Advancements to physics-based modelling of gallium nitride high-electron mobility transistors

Gallium nitride (GaN) high-electron mobility transistors (HEMTs) have been a topic of rigorous research over the past several decades due to the promising theoretical properties of the GaN-based material system, where such properties include high carrier mobility, high breakdown voltages, high saturation velocity etc. Throughout the development of the GaN-based material system, it has been of an equal importance that a robust and accurate compact model for GaN HEMTs is standardised in order to allow for the translation of such devices into real world circuit applications. During recent times, the industry has seen the standardisation of the Advanced Spice Model for GaN HEMTs, ASM-HEMT, which is a physics-based compact model derived from the core formulations of the surface potential. As the GaN-based material system is still within its infancy, the importance of a robust and accurate physics-based compact model allows for meaningful insights into the development of device fabrication where the associated parameters pertain to the intrinsic device physics. This provides designers, at both the device and circuit level, with a more meaningful model card where the true performance of a design can be analysed at the fundamental level.
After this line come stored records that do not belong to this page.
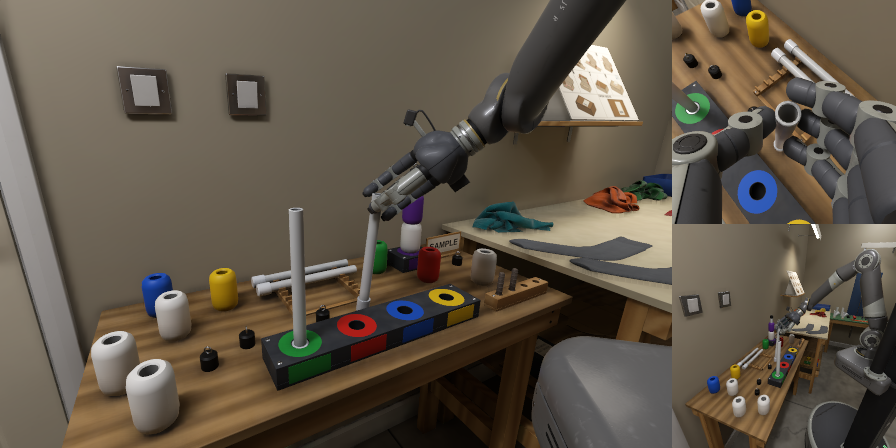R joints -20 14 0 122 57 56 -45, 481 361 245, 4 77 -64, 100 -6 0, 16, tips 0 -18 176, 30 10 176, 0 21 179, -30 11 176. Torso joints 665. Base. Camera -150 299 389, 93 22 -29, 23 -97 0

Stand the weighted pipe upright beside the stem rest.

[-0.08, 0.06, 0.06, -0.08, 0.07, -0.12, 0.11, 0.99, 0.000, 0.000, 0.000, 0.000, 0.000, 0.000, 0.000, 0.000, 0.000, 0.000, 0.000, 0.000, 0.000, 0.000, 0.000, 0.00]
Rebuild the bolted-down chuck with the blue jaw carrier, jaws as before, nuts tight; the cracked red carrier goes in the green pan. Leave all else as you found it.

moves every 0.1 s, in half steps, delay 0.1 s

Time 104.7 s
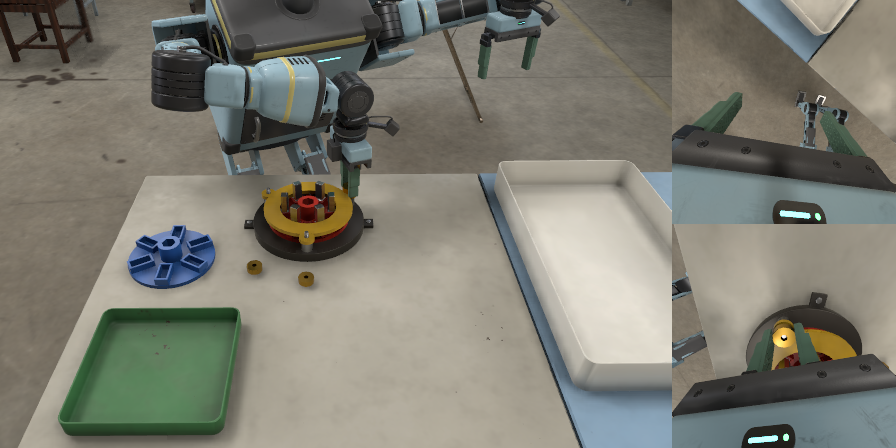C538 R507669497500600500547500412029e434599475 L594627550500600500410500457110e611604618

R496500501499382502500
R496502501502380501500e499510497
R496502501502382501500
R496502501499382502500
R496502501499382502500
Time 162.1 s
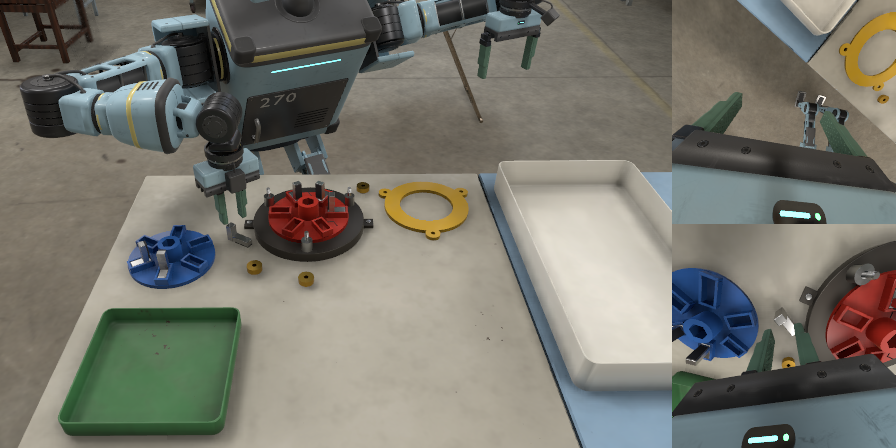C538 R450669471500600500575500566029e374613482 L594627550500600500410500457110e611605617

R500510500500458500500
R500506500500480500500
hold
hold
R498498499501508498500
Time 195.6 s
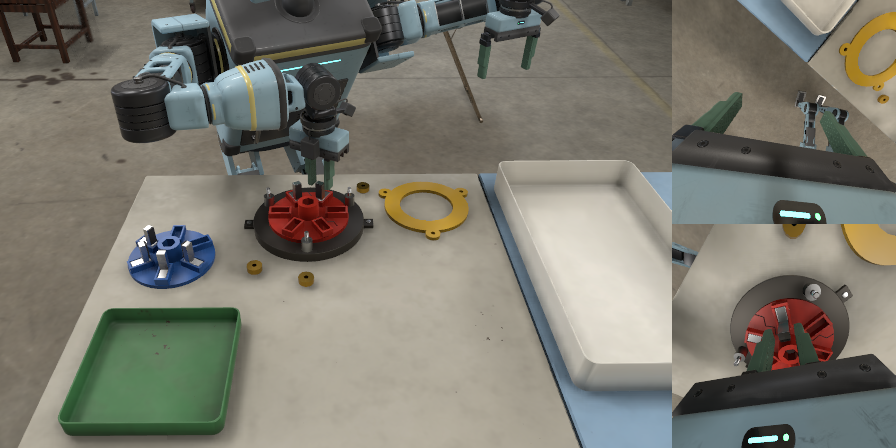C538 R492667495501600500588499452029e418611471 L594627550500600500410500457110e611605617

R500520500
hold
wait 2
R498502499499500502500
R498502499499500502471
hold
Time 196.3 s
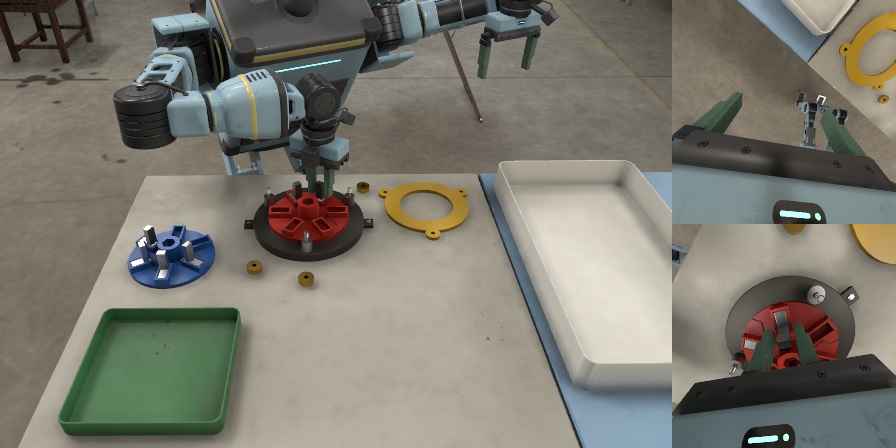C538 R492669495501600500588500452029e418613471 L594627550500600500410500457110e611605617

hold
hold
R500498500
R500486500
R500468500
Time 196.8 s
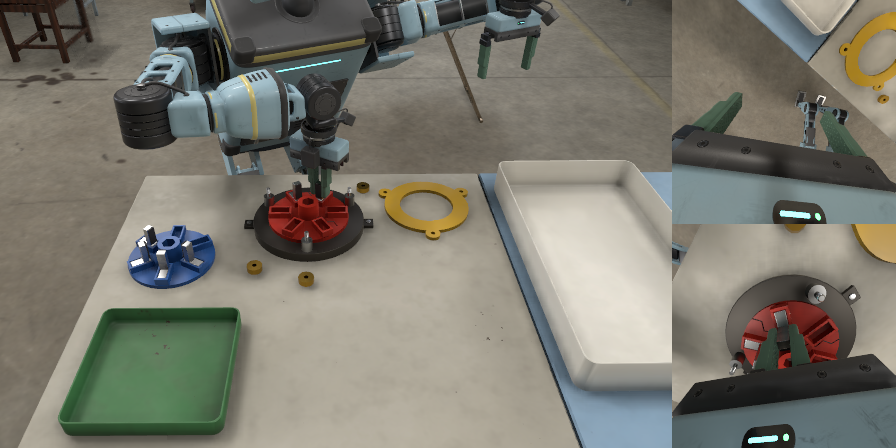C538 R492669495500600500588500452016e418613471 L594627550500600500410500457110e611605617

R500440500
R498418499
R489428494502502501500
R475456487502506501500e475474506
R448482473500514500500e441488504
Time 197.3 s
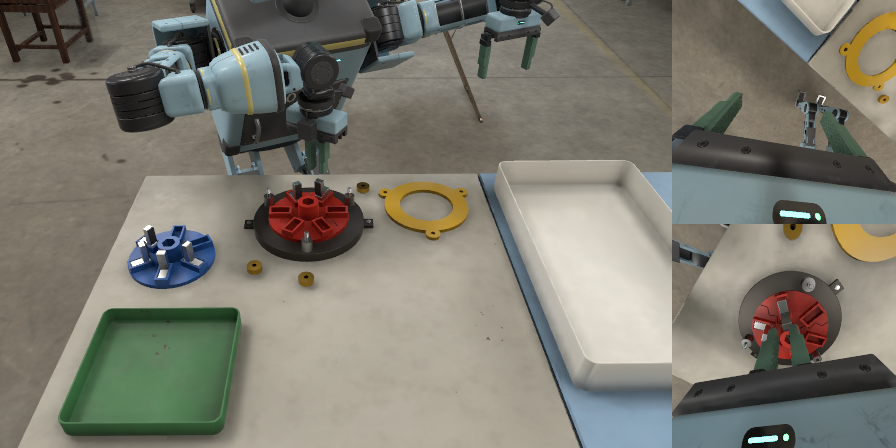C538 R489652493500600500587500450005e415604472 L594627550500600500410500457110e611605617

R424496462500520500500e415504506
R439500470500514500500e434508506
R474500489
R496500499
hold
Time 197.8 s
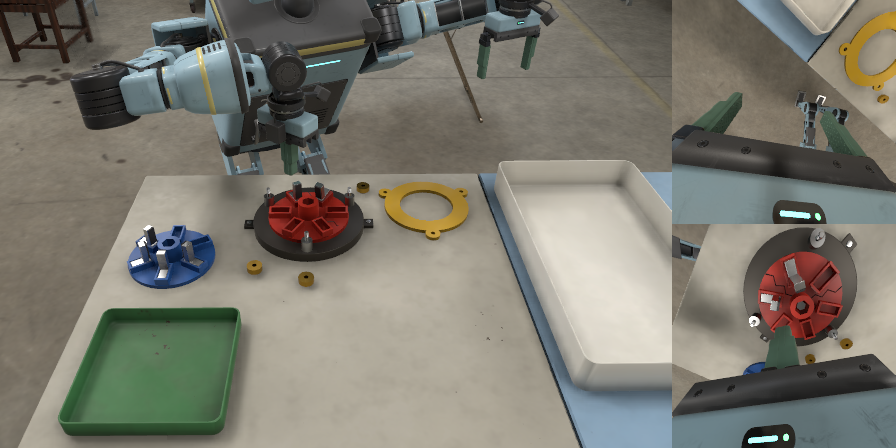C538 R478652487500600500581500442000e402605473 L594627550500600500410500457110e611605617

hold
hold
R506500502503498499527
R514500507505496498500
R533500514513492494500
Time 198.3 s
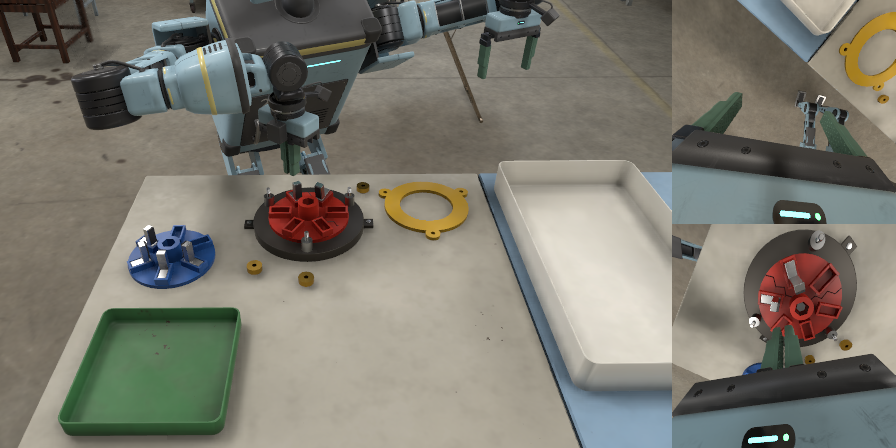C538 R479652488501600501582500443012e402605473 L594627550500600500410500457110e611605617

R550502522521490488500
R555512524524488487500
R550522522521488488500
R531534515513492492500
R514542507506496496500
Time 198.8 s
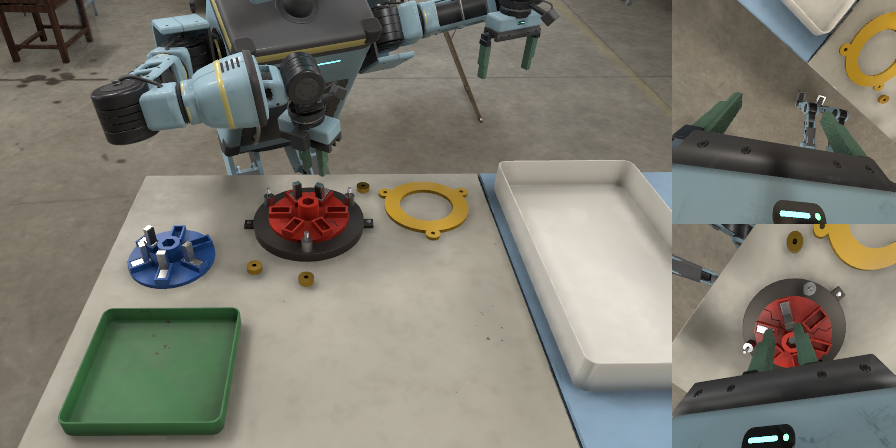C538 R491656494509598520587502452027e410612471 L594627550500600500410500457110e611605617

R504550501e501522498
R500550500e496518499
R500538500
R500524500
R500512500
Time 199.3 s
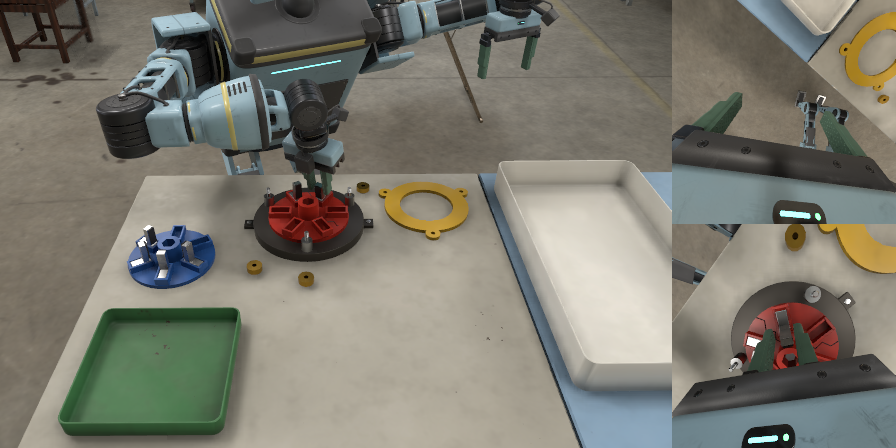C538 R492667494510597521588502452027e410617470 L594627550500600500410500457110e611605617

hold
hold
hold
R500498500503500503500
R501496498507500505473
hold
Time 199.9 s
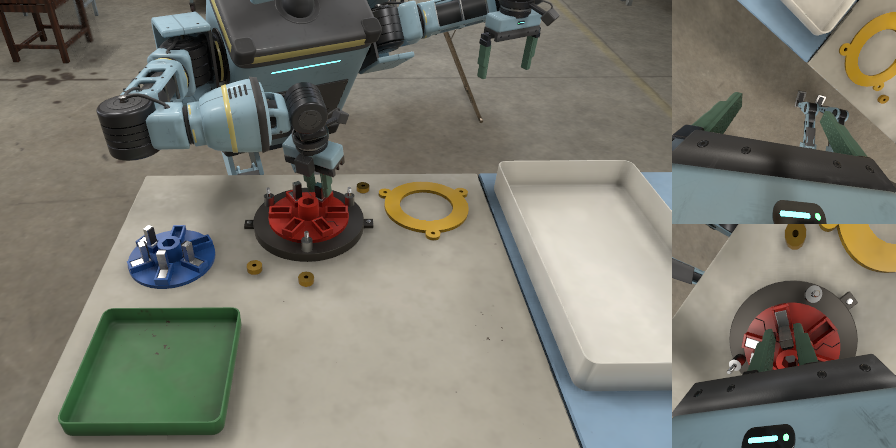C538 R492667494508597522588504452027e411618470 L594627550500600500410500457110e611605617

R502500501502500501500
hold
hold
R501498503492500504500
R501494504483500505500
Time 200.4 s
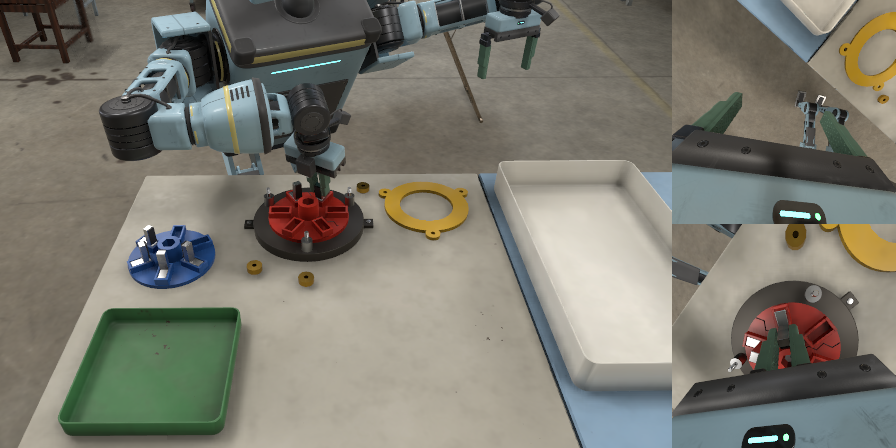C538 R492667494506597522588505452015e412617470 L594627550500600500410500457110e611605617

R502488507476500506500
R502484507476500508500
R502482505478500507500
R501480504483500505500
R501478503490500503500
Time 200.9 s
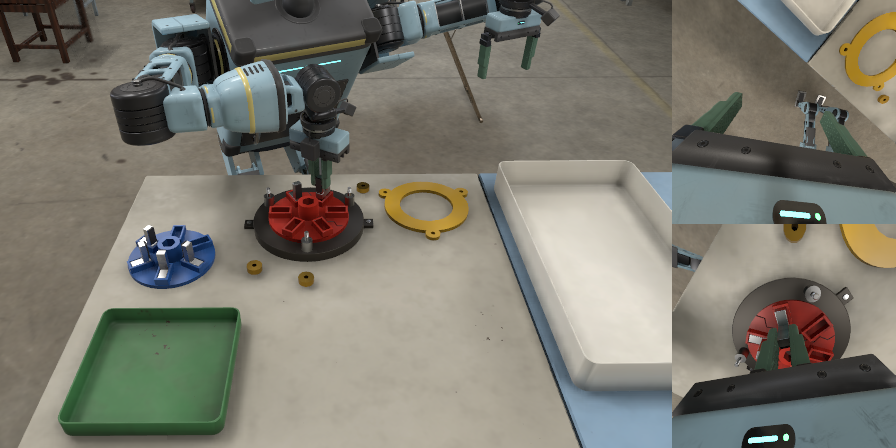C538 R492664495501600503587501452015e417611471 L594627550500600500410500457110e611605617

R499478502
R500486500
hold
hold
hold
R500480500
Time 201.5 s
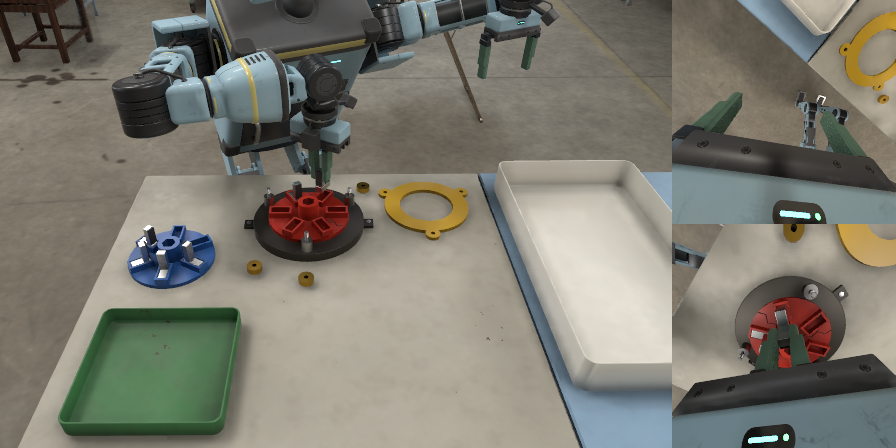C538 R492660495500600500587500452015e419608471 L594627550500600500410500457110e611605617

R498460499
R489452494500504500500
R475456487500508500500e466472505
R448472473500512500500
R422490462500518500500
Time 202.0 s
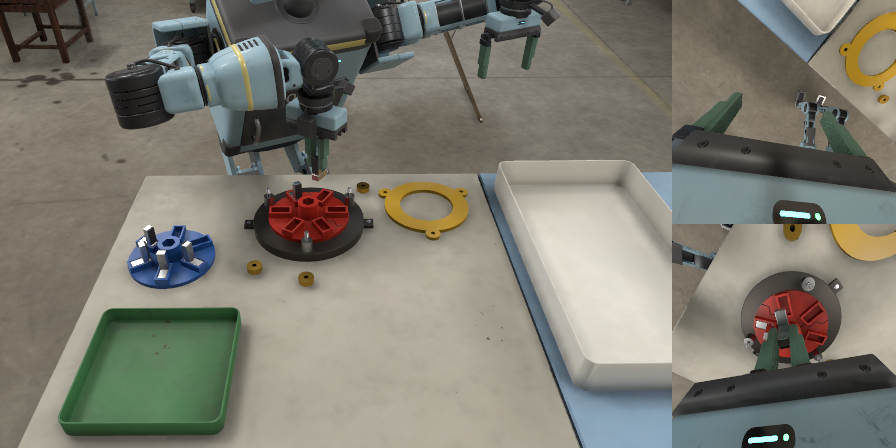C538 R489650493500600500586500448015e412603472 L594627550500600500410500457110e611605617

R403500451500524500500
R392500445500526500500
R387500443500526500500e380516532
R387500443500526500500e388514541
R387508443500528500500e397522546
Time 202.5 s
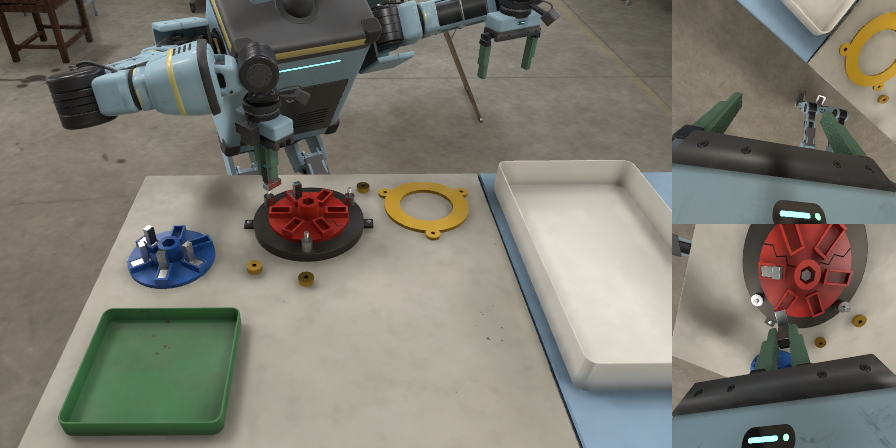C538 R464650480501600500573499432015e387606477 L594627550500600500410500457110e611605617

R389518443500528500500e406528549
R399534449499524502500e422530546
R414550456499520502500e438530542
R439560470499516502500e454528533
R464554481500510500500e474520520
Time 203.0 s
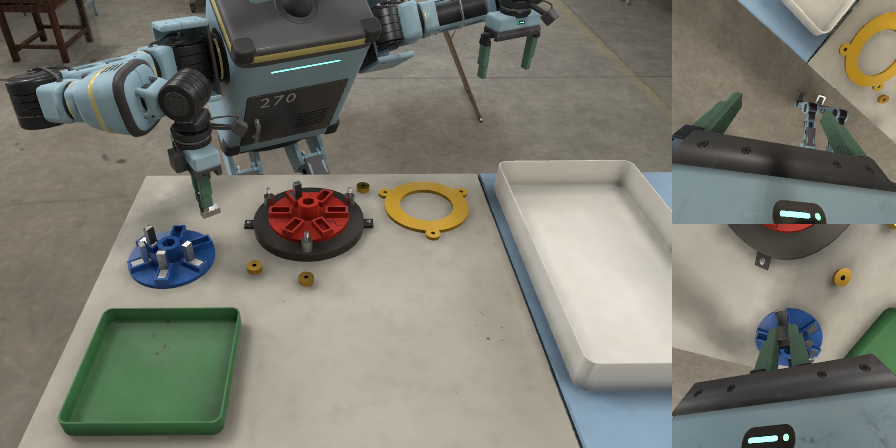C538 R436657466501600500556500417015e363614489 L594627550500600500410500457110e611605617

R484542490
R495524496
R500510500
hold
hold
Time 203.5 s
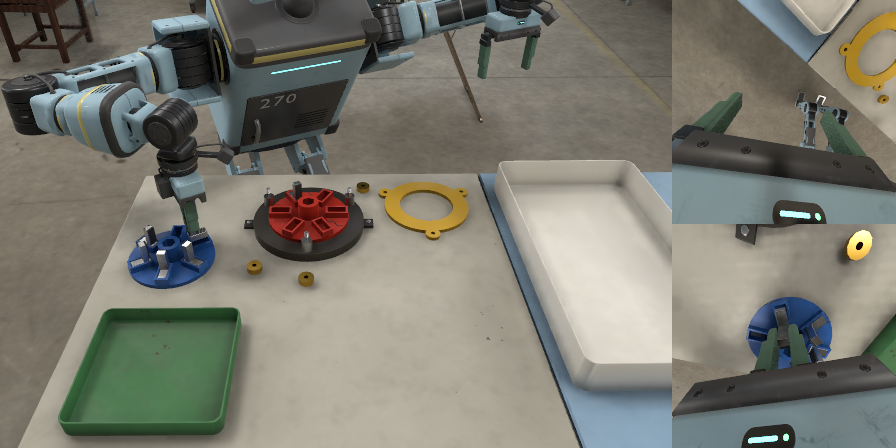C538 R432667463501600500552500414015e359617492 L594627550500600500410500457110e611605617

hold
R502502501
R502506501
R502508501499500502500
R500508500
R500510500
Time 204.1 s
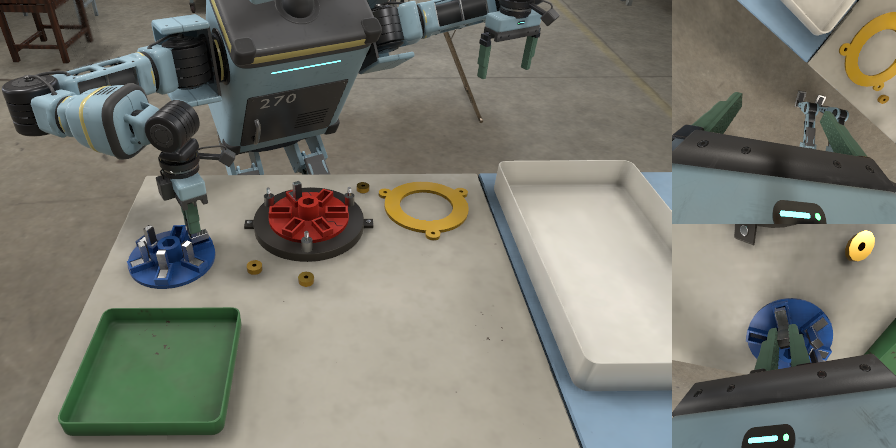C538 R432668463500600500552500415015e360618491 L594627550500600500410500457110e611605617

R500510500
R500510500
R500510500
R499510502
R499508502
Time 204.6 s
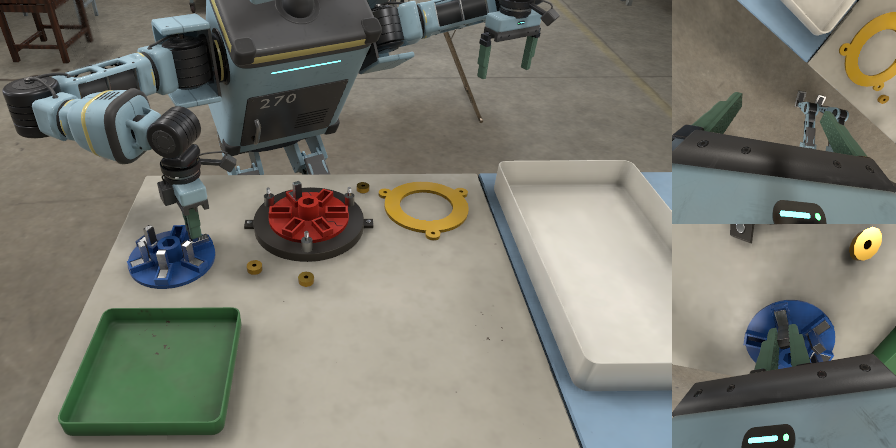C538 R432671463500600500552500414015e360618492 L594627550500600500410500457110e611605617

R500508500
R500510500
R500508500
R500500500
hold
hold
As the GaNbased material system progresses, it is of the utmost importance that the ASM-HEMT model advances alongside with it. Naturally, in order for the ASM-HEMT model to be accepted as an industry standard model, it is already considered as an extremely robust and accurate compact model. However, due to the progressive nature of the GaN-based material system, advanced devices have been seen to exhibit characteristics that demand to be accounted for. The research efforts presented in this thesis serve as proposal methodologies to account for such characteristics which adhere to the physics-based nature of the ASM-HEMT model.